The night before her flight, Lily packed with the mindset of a business professional, not an influencer.

Professional blazers. Sensible heels. A folder of research she'd compiled on SPECA's current initiatives, their funding gaps, their messaging weaknesses. Jessica had drilled her on talking points until she could discuss coral restoration techniques in her sleep.

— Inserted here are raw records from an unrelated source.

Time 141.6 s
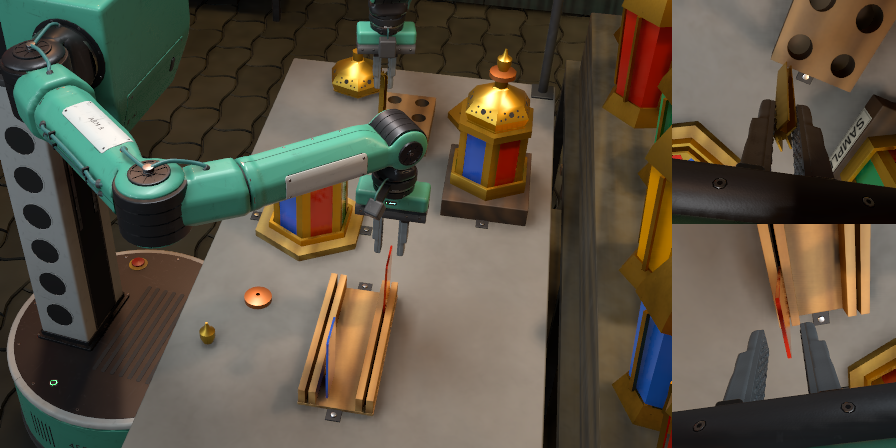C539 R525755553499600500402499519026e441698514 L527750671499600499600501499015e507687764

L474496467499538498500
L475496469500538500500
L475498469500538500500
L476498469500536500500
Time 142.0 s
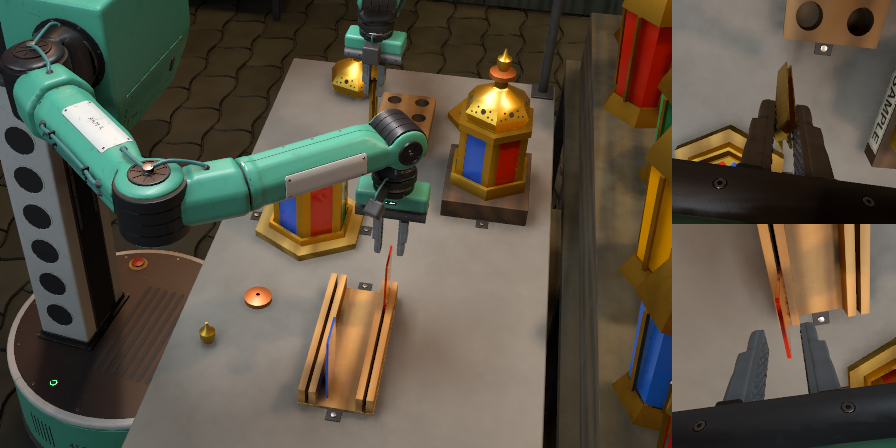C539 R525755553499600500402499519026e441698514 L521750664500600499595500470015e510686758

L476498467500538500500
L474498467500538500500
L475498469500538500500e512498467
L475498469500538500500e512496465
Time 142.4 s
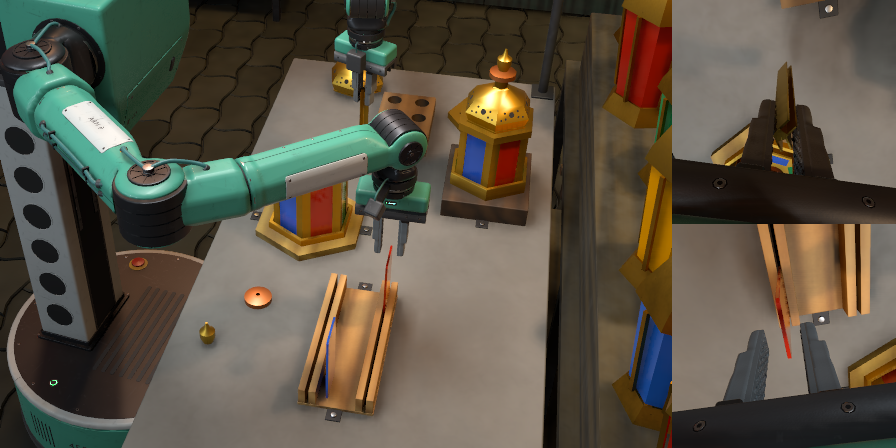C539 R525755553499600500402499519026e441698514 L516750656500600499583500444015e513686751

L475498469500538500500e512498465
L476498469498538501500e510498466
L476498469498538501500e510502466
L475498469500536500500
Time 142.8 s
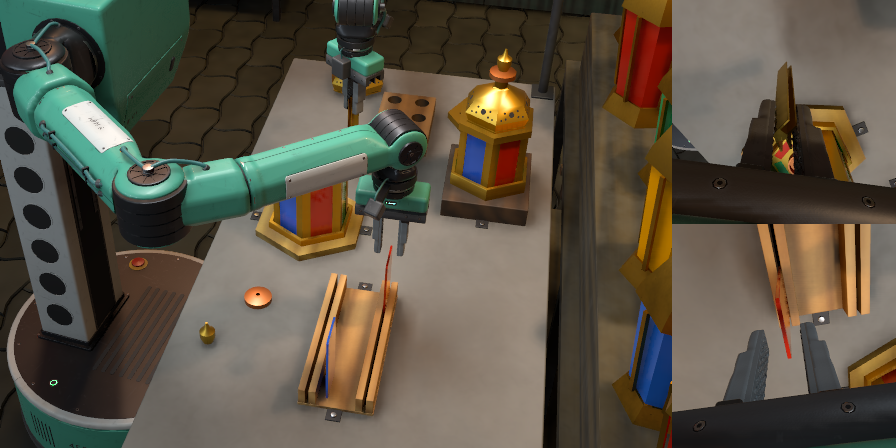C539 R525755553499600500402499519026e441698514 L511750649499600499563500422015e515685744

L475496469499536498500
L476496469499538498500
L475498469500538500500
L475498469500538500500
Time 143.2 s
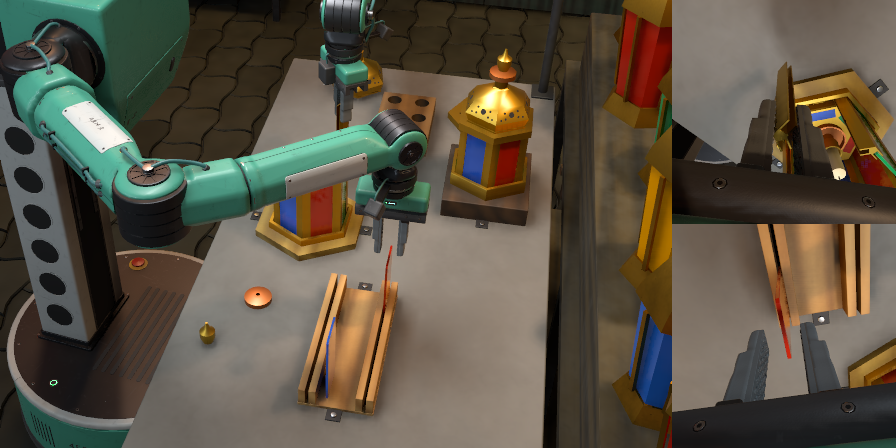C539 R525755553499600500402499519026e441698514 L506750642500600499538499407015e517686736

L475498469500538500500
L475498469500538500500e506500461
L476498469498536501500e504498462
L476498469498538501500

You need to walk in there as a serious partner, Jessica had said. Show them you've done the work.

Lily had done the work. She'd done nothing but work for the past five weeks—research, interviews, content creation. Anything to keep her mind occupied. Anything to fill the hollow space that Alex had left behind.

She zipped her suitcase and set it by the door.

Then, before she could talk herself out of it, she crossed to her dresser and opened the jewelry box.

The shell sat exactly where she'd left it a month ago. Pink and gold swirling together like a frozen sunset. Small enough to fit in her palm. Heavy enough to carry everything.

To remember this place, he'd said. To remember everything.

As if she could ever forget.

She ran her thumb over its smooth surface, allowing herself one moment. One breath. One acknowledgment of everything she'd lost when she'd boarded that ferry and he'd stayed silent.

Then she closed the jewelry box and turned away.

You're going to Boston, she reminded herself. You're going to walk into SPECA headquarters and pitch yourself as a serious conservation partner. You're going to build something that matters.

And if he's there—

She cut the thought off before it could finish.

He wouldn't be there. Or if he was, he'd made his choice clear. Five weeks of silence said everything his mouth never could.

Lily St. John was done chasing men who couldn't choose her.

She was choosing herself.

Whatever happened in Boston, that much was certain.